Final answer:
Using the Pythagorean theorem, we deduce that the other two sides of the right triangle are 12 cm for the base and 5 cm for the height when the hypotenuse is 13 cm.
Step-by-step explanation:
To find the lengths of the other two sides of a right triangle where the height is 7 cm less than its base and the hypotenuse is 13 cm, we can use the Pythagorean theorem. Let's denote the base as 'b' and the height as 'b - 7'. Applying the theorem we have: b² + (b - 7)² = 13².
Let's solve the equation step-by-step:
- b² + (b - 7)² = 169. Expanding (b - 7)² gives b² + b² - 14b + 49.
- Combining like terms yields 2b² - 14b + 49 = 169.

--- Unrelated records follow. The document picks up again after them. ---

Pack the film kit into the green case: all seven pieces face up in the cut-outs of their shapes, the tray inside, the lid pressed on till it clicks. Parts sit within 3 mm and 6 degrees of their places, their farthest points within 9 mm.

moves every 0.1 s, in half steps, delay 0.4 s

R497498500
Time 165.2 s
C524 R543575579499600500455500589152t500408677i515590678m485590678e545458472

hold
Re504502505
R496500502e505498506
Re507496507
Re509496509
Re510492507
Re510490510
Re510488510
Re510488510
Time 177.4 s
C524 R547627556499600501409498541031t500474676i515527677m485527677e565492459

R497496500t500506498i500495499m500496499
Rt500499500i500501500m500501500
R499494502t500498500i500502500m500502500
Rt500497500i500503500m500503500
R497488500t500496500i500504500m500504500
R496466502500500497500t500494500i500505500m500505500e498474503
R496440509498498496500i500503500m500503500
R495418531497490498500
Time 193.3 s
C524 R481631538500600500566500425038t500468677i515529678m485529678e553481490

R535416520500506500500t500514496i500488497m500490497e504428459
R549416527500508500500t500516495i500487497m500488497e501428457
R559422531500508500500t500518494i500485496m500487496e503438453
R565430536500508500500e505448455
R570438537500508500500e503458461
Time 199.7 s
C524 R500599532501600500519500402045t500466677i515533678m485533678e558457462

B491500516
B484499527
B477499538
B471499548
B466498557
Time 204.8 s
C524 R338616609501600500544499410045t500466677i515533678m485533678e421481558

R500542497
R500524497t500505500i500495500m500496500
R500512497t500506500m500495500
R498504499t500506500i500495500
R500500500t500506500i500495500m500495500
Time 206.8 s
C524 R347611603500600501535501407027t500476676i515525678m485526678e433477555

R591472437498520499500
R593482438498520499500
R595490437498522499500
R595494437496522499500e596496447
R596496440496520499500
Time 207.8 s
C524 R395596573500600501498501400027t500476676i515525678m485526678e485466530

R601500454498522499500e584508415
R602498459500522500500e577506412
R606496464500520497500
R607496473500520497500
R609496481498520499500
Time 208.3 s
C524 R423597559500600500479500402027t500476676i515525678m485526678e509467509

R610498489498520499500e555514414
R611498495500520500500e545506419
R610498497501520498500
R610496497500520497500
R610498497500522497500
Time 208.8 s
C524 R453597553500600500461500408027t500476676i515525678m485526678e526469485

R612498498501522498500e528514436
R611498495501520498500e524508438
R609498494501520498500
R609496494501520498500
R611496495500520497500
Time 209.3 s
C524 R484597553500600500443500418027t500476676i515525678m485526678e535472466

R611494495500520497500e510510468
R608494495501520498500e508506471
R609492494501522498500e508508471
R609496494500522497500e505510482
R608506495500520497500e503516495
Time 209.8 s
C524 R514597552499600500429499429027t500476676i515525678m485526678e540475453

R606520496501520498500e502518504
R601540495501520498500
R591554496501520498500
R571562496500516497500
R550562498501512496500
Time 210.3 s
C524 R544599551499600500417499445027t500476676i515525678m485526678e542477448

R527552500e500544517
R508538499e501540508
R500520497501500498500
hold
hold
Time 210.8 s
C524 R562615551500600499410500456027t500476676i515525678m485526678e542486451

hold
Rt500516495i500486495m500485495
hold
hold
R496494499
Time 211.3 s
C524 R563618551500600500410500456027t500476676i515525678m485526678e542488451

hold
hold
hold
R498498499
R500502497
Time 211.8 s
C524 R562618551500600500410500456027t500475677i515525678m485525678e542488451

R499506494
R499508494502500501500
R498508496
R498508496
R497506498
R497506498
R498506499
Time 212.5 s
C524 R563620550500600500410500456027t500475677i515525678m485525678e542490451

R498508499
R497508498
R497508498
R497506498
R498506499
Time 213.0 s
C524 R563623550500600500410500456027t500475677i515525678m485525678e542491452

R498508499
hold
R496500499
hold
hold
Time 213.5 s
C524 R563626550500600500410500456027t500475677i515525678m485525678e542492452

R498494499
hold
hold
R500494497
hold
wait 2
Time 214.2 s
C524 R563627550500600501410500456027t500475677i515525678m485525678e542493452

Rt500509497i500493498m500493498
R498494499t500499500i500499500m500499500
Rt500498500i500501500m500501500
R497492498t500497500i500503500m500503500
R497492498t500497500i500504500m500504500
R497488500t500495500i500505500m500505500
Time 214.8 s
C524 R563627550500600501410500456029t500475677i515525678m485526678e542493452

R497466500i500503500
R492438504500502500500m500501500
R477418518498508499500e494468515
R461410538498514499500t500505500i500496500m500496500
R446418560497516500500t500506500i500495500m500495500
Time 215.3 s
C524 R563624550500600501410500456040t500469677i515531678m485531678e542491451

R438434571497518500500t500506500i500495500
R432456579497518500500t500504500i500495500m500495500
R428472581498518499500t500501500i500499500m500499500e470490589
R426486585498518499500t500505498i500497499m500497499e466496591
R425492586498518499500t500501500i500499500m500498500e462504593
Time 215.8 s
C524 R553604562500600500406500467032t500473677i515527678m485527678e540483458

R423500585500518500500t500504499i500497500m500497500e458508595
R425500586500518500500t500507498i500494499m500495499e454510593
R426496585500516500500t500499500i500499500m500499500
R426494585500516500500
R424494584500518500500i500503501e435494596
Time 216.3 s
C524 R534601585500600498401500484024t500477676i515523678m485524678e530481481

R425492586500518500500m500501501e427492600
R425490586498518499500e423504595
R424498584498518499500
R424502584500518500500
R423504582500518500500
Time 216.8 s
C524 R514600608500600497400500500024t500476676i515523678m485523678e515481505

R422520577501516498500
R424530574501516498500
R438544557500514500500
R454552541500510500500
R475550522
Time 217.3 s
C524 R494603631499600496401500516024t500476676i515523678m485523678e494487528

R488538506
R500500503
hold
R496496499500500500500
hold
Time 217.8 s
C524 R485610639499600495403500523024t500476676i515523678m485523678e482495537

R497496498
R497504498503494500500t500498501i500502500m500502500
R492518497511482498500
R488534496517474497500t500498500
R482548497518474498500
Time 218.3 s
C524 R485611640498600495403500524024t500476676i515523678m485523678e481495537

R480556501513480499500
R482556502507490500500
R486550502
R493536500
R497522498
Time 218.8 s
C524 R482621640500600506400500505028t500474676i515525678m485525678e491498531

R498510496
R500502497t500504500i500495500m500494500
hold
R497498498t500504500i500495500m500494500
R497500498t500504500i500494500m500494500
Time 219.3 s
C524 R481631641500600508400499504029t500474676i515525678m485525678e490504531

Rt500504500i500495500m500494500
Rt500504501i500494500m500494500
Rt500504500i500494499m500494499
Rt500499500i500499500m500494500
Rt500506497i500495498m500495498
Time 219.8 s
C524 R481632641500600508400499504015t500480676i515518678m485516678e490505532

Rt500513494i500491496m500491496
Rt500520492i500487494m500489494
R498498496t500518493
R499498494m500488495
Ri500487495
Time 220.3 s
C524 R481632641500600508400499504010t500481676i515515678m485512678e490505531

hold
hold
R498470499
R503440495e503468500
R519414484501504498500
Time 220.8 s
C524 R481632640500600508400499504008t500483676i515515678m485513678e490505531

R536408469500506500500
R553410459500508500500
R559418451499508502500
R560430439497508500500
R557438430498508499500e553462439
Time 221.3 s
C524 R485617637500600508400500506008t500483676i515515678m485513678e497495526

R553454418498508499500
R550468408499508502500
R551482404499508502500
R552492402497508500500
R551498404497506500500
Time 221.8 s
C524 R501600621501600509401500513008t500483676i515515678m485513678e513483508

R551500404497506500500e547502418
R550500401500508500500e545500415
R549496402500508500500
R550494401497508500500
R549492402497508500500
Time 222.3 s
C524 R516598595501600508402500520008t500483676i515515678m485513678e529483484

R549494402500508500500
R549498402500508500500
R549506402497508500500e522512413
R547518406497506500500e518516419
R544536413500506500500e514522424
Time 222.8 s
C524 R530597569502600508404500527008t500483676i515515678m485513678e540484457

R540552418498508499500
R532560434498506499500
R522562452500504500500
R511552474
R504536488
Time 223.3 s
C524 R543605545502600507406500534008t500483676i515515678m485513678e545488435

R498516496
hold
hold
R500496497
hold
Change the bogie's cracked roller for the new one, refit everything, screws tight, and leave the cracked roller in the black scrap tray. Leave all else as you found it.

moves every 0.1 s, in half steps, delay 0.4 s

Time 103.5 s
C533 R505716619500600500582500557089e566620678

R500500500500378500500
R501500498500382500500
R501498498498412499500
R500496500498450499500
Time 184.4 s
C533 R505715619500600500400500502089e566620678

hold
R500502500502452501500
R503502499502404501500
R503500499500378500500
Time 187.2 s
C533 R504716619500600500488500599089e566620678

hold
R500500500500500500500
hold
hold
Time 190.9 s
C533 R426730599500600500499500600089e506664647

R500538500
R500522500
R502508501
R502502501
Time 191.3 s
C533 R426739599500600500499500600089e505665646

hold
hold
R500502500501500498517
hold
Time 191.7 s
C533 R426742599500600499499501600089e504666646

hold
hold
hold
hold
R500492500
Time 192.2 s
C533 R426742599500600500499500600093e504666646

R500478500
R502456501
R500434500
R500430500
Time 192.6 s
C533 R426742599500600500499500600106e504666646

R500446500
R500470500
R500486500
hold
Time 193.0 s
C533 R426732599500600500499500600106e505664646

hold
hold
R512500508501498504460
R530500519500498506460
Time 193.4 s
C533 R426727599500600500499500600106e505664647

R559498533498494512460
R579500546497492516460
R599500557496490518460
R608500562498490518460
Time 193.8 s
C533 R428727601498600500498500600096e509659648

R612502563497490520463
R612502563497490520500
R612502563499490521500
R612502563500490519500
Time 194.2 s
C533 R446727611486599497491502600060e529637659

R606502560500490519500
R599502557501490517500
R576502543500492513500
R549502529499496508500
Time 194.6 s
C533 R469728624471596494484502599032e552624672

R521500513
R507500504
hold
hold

- Subtracting 169 from both sides gives 2b² - 14b - 120 = 0.
- Dividing by 2, we get b² - 7b - 60 = 0, which is a quadratic equation.
- Factoring the quadratic equation, we find (b - 12)(b + 5) = 0.
- Setting each factor equal to zero gives us b = 12 (since b = -5 is not a viable length for a triangle side).
- Therefore, the base is 12 cm and the height is 12 - 7 = 5 cm.
So, the sides of the triangle measure 12 cm and 5 cm.